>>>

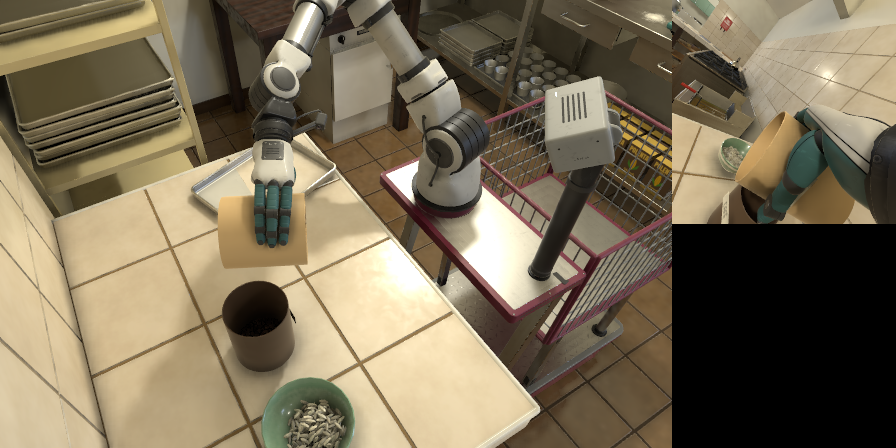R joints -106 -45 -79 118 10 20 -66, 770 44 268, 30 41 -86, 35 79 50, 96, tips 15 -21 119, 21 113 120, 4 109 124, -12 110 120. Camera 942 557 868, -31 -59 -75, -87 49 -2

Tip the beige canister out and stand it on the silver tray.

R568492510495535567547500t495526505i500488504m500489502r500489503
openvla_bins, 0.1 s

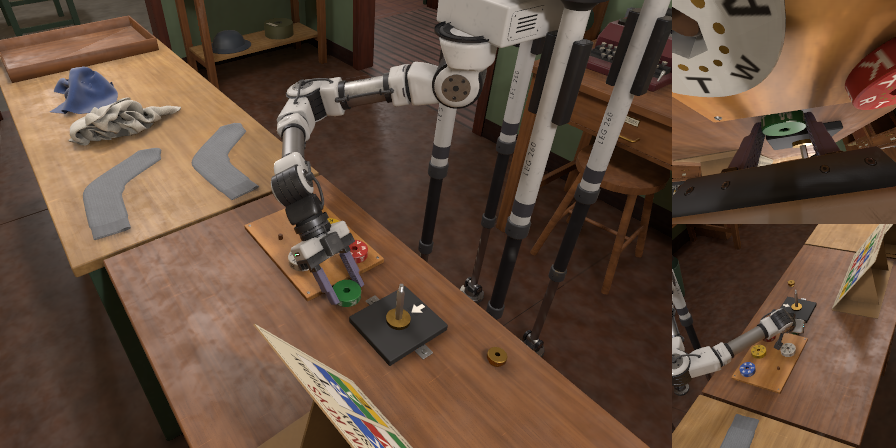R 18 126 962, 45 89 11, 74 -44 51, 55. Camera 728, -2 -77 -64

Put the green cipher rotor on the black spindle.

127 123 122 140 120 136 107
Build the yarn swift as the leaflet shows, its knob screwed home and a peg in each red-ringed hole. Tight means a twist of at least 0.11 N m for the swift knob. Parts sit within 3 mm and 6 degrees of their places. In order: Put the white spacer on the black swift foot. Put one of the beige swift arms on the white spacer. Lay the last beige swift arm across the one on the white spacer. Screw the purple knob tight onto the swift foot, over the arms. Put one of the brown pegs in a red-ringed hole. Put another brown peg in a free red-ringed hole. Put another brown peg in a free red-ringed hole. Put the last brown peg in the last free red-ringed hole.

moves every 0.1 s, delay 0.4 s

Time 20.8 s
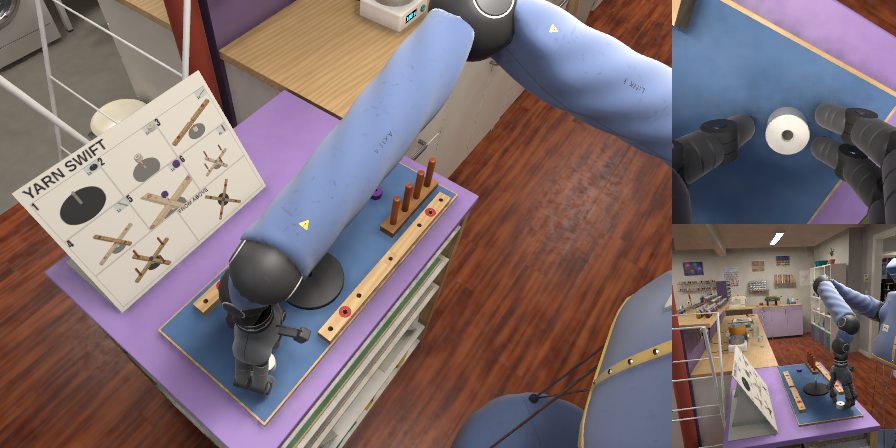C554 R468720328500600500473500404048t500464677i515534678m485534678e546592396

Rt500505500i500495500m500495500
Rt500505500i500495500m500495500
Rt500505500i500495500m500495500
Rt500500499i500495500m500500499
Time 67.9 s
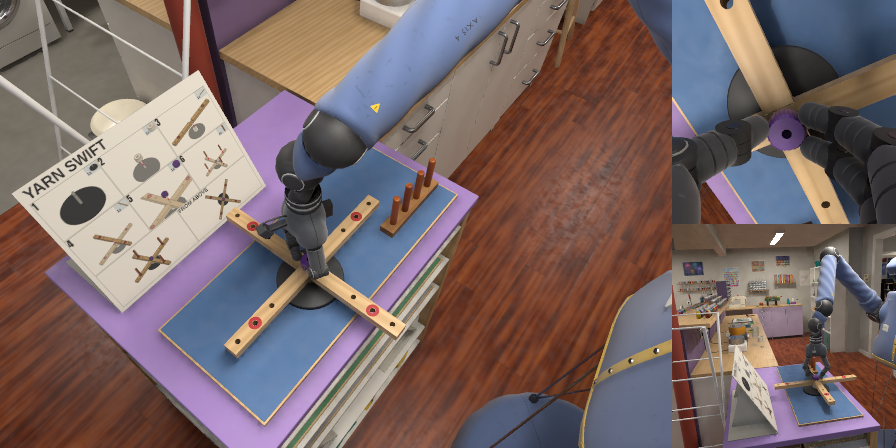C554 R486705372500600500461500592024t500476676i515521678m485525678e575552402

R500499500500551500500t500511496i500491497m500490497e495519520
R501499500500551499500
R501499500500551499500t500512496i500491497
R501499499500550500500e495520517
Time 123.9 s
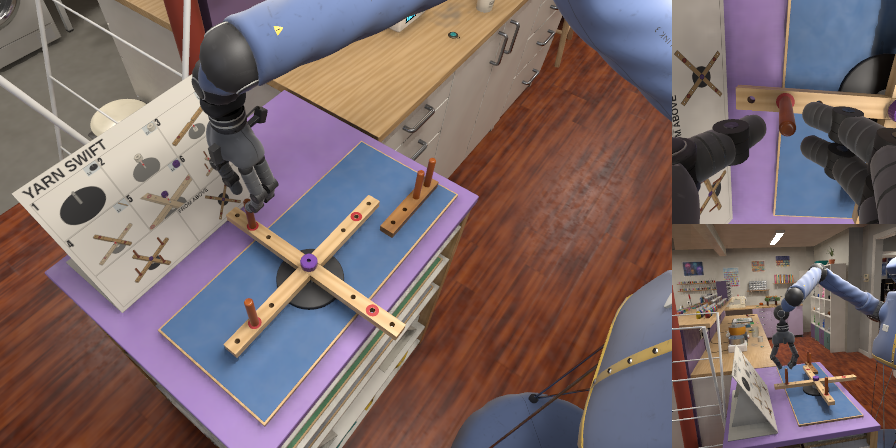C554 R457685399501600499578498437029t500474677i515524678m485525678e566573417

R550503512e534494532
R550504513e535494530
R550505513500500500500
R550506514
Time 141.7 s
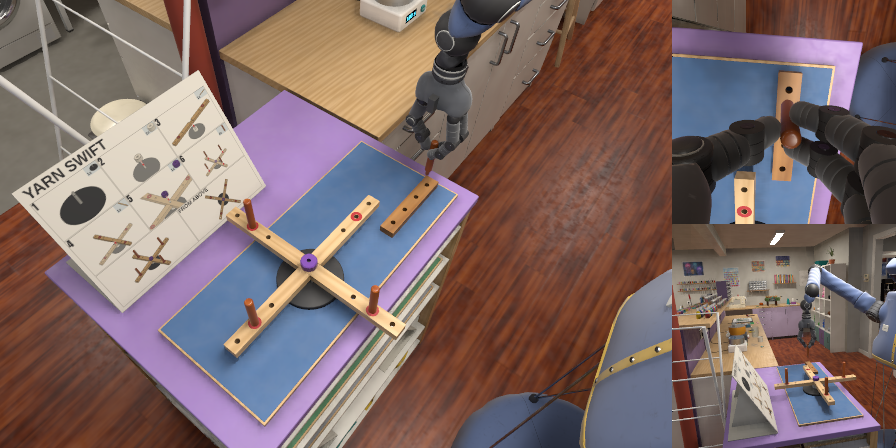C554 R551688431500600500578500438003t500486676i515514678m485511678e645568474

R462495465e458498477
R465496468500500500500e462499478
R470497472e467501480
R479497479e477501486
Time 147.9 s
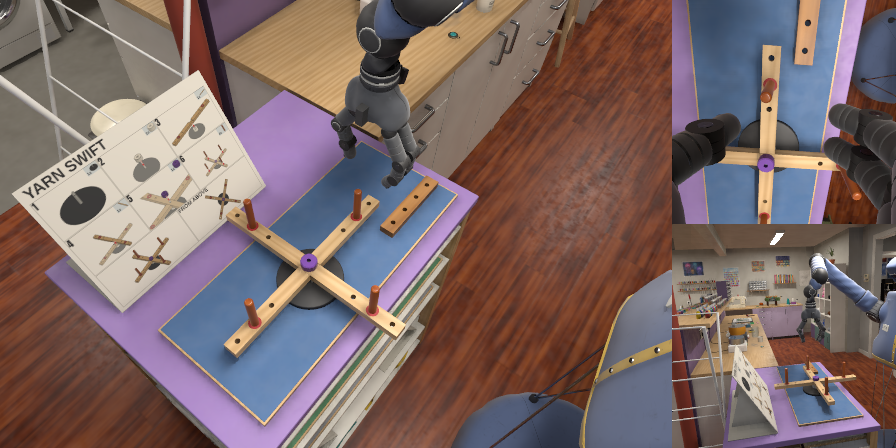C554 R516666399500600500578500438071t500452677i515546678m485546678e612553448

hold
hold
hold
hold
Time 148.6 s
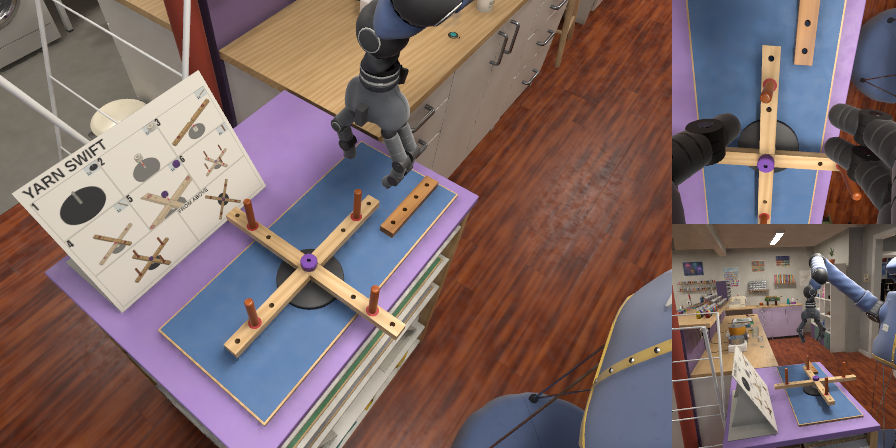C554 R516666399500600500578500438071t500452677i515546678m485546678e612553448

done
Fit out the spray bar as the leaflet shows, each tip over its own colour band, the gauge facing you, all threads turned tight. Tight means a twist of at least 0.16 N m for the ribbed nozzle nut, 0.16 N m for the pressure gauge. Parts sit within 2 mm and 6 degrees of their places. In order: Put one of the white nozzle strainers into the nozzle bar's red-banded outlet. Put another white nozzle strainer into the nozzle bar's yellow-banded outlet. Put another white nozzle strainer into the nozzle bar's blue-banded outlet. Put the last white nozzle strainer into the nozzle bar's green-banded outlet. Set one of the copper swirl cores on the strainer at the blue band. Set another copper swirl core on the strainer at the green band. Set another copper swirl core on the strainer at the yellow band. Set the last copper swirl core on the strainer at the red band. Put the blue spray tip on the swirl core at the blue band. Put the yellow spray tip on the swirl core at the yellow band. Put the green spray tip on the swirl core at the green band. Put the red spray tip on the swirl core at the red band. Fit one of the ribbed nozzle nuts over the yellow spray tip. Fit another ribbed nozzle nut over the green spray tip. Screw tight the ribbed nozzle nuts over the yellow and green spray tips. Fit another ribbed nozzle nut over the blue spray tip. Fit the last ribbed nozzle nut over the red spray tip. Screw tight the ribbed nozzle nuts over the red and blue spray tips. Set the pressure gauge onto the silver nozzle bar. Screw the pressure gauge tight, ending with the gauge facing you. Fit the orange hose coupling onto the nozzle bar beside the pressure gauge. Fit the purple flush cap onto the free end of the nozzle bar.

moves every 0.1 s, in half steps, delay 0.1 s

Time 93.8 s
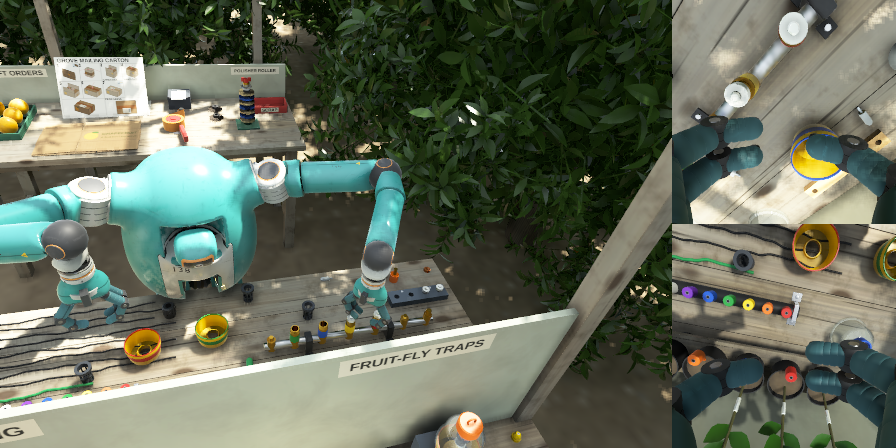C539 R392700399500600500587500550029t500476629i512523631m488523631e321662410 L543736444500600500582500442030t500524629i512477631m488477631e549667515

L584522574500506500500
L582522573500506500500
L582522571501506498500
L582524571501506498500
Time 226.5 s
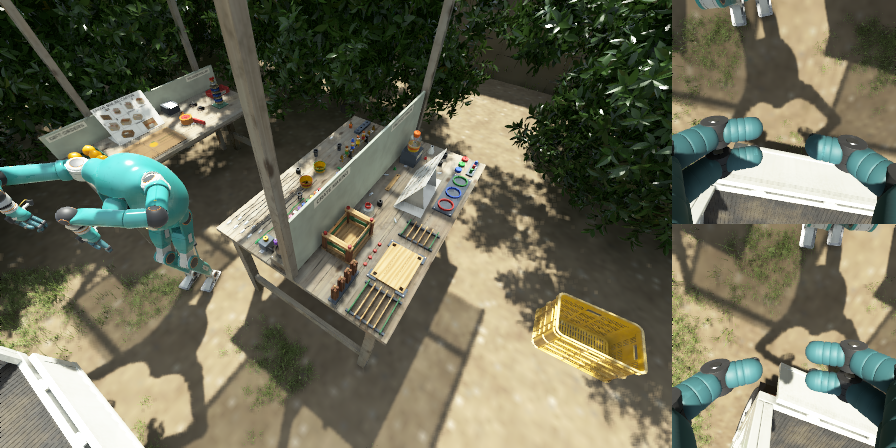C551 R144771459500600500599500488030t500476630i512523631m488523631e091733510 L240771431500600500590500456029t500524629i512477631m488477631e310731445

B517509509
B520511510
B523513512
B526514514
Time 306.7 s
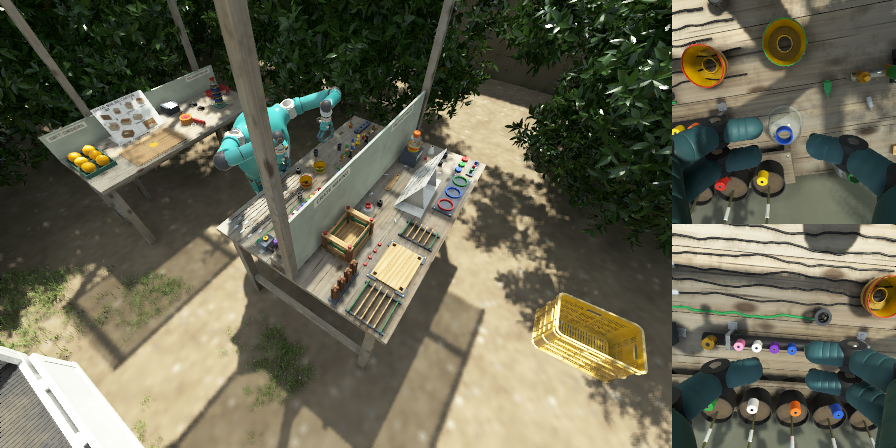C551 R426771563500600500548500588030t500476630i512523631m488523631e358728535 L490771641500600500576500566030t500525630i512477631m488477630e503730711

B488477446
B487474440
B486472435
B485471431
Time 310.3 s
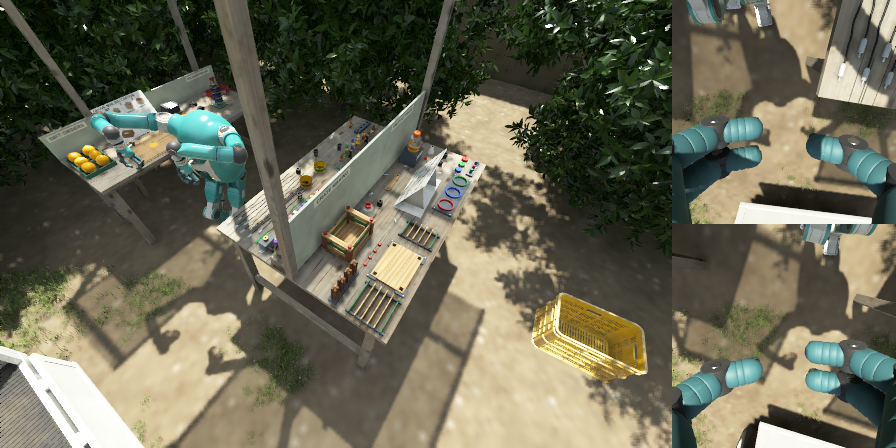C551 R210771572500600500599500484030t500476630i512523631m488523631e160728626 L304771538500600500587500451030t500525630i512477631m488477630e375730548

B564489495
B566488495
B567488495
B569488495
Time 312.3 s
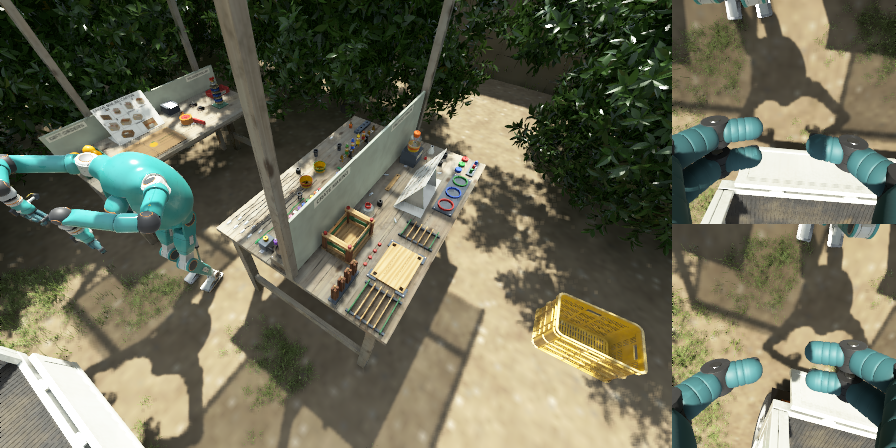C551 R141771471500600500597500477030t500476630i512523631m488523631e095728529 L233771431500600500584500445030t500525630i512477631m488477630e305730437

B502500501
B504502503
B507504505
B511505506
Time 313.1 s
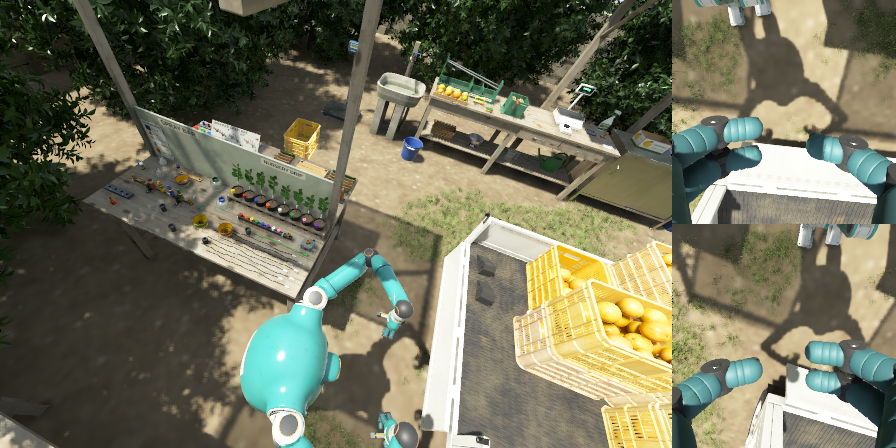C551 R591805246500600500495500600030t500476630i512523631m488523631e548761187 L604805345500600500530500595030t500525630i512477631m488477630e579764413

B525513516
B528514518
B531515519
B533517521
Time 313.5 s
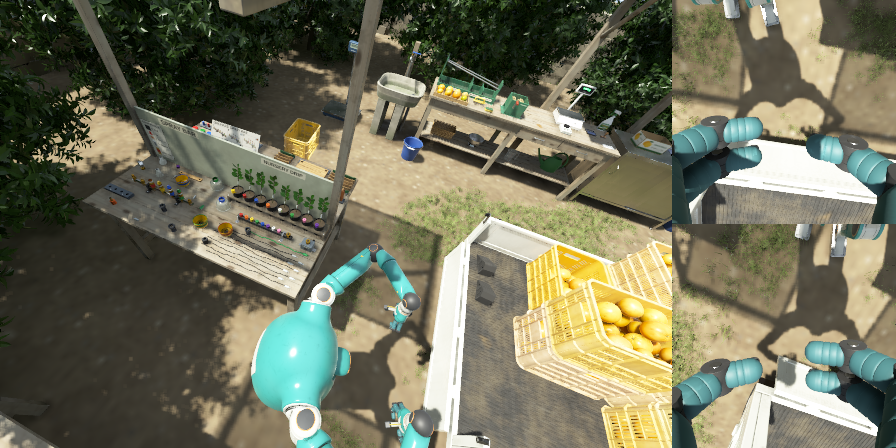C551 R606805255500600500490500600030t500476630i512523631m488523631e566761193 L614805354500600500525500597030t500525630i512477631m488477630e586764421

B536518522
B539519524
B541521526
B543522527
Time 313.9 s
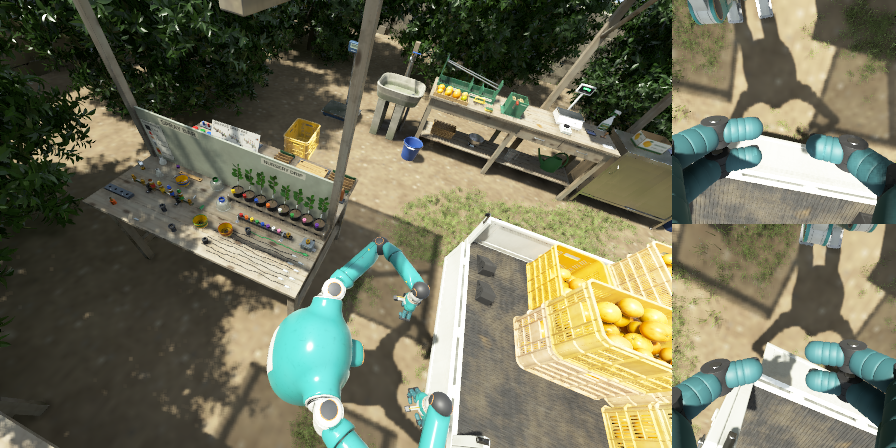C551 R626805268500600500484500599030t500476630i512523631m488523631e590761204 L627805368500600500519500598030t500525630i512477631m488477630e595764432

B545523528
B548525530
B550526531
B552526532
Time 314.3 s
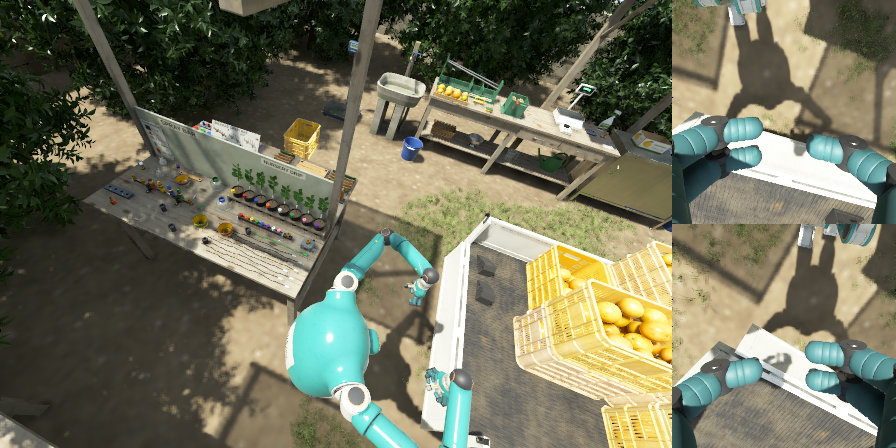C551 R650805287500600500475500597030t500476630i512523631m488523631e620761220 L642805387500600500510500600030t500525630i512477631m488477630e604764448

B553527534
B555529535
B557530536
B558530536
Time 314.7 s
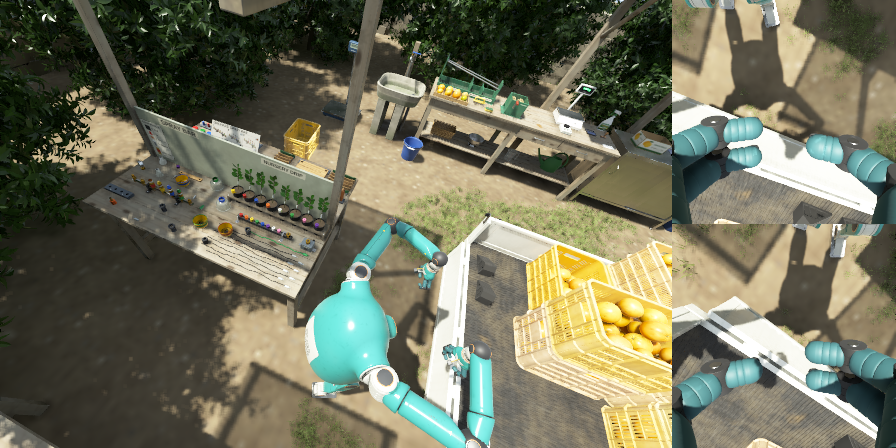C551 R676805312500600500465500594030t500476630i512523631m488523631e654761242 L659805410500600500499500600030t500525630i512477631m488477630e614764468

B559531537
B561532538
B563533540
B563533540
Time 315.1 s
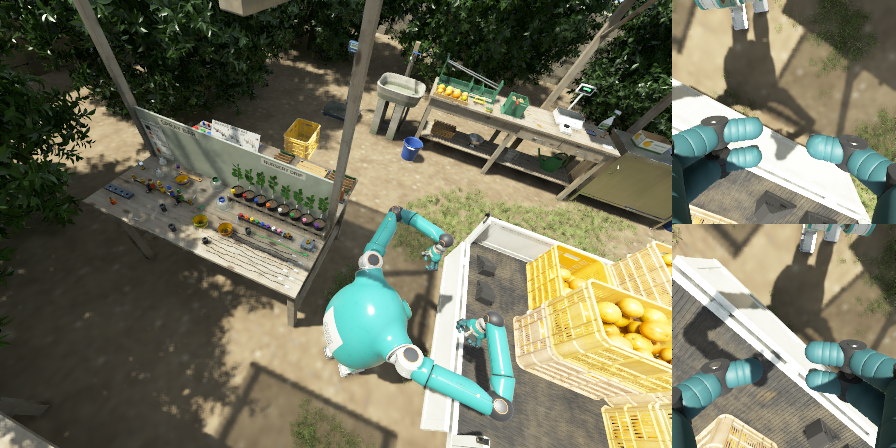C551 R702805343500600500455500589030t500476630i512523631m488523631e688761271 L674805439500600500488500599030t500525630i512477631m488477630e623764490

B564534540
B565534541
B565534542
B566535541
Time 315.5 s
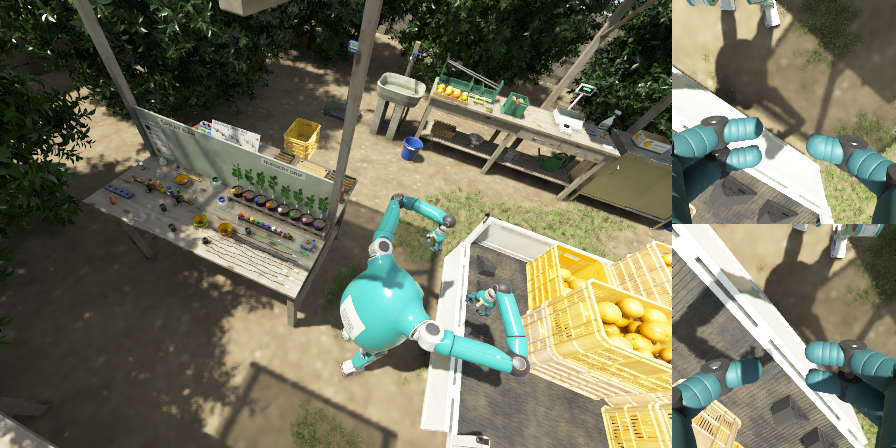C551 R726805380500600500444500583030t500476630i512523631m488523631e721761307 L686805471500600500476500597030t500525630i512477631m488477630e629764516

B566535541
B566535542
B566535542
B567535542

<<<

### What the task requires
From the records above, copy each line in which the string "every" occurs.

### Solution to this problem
moves every 0.1 s, delay 0.4 s
moves every 0.1 s, in half steps, delay 0.1 s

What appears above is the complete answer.